所以,两个邪恶的男人并没有让东方休息多久,隔了一个晚上,仅仅让东方由于第一次的痛苦而昏迷式睡了一觉,就匆忙把刚勉强睁开眼睛的男孩弄到了他们为取乐而专门布置的房间。
东方并不明白自己陷入了一个怎么糟糕的处境,昨晚的时间都被极需恢复的身体自发的用在休息上。直到又被提到这个一看就知道并非善地的房间,他才开始为自己要遭遇的事情惊恐。
虽然有极佳的愈合能力,但昨天这样严重的伤口不可能在一夜之间完全消失。
“乖乖呆在这里,小美人。”
东方被带他到房间的人扔在沙发上,猛烈的动作牵动他敏感纤细的痛觉神经,让他狠狠瞪了那人一眼,微微蹙眉。
他的眉毛有着女孩子般的秀气,可是颜色很黑,衬得圆圆的大眼睛炯炯有深。
双手的桎梏已经松开,也许是凯绅他们认为被弄裂的手指已经不能构成威胁。
“你看什么?”把他摔到沙发上的男人看见东方倔强的眼光,伸手捏住他的下巴摩挲:“真细致的皮肤啊不知道用舌头舔上去是什么样的味道。”
“走开!”昨天才被粗鲁地侵犯过的东方打了一个冷战,翻身想逃开,被男人轻易按住。
“喂,别玩真的。你不想活了么?”站在一旁的另一个男人一边暗暗吞着口水,一边提醒同伴。
似乎想起了面前这个男孩是不允许被触碰的,男人放开东方的肩膀,从沙发旁站了起来。
刚被吓得几乎要流下眼泪的东方这才安心了一点,稍微定定神,又恢复一贯有风使尽的原则,嚣张地再次狠狠用大眼睛瞪着那人,仿佛要把那人脸上盯出一个洞来。
男人被这个挑衅惹得不高兴,又顾忌凯绅和腾槟的命令,站在一旁环手,冷冷地说:“你不要高兴,两位少爷正商量着怎么疼爱你呢。等一下有你受的。”东方被这警告吓得一缩,想起昨天惨痛的经历。随即在肚子里对凯绅和腾槟滔滔不绝诅咒一通,连这两人在十五世纪的祖先和旁支三代内的所有的亲戚的猫狗都照顾了一遍。
但他从来就不是肯吸取教训的人,不考虑将来的事情,永远只按照自己的本能行动。
所以,他很快就把男人的警告抛在脑后,转动着脑袋,眼睛咕溜溜转,寻思逃跑的方法。房间的布置很一般。至少,在看惯了马瑞特夫人专供静养的的别墅和科洛特海边的古堡的东方眼里,这房间只是一般的宽敞,一般的华丽,一般的有着坚硬的价值高昂的大理石地板而已。
除了房间中央几条从屋顶上垂下来的暗色的铁链和几个外形看起来相当诡异的架子。
东方特意忽略那些东西,敏感地觉察到它们对自己有着绝对不能称为友善的用处。
房间里有好几扇大窗,都完全的敞开着,让十月温暖的阳光透射进来。坐在沙发上不可以很清楚地看到下面的情景,不过从窗户望出去,可以看见几棵小杨树的树梢。

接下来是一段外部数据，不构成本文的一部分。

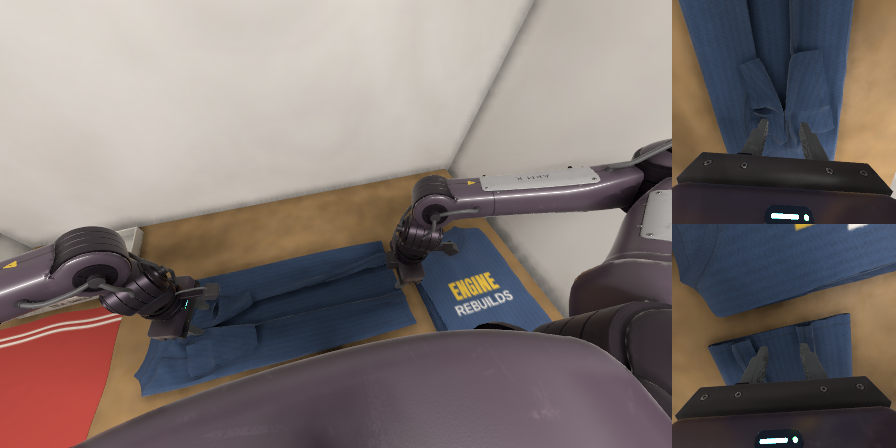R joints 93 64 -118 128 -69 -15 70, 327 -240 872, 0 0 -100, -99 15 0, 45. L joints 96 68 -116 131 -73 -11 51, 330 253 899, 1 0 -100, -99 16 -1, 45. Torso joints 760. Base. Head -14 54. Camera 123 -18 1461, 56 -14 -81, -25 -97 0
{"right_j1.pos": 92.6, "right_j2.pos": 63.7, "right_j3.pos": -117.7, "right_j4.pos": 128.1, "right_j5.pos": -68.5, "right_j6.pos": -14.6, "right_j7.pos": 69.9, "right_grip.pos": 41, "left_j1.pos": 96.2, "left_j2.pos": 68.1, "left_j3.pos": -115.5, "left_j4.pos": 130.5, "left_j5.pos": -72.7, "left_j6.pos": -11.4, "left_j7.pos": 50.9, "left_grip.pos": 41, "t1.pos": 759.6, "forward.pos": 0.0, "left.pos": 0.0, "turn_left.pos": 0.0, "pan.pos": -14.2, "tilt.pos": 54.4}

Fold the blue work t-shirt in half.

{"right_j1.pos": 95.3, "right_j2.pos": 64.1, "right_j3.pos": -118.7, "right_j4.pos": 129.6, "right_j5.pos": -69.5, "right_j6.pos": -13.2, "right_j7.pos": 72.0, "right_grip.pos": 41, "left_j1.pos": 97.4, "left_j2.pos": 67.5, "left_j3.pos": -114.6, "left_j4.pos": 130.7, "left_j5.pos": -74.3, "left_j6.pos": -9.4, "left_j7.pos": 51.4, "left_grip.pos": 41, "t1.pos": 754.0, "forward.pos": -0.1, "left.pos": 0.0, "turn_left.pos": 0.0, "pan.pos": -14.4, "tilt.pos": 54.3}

东方暗自估计着,这里应该是四楼。以他的身手,要从四楼一跃而下并非难事。越开阔的空间防守难度就越大,只要可以跃出这个窗口,到空旷的地方去,即使那两个该死的变态布置了人在那里看守,也有一定逃脱的机会。
可惜,手受伤了。
东方遗憾地低头看看自己还缠着一层薄白纱的手指,自我可怜地把手指放在唇边吻吻。
又在心里骂了凯绅几句。
如果手不受伤,逃脱的机会一定很大!更糟糕的是,不仅仅是手,连腰也很难受。
一想到腰,身下的伤口好象有感应似的剧烈起来,让东方咬着下唇靠在沙发的背上微微喘息。
昨天才被那么残忍地撕裂
正在盘算逃跑的步骤,房间被大力地推开了。
走进来的,是一身白色西服的凯绅,烫得笔挺的西服上别着一朵正盛开的玫瑰,充分说明他现在的愉快心情。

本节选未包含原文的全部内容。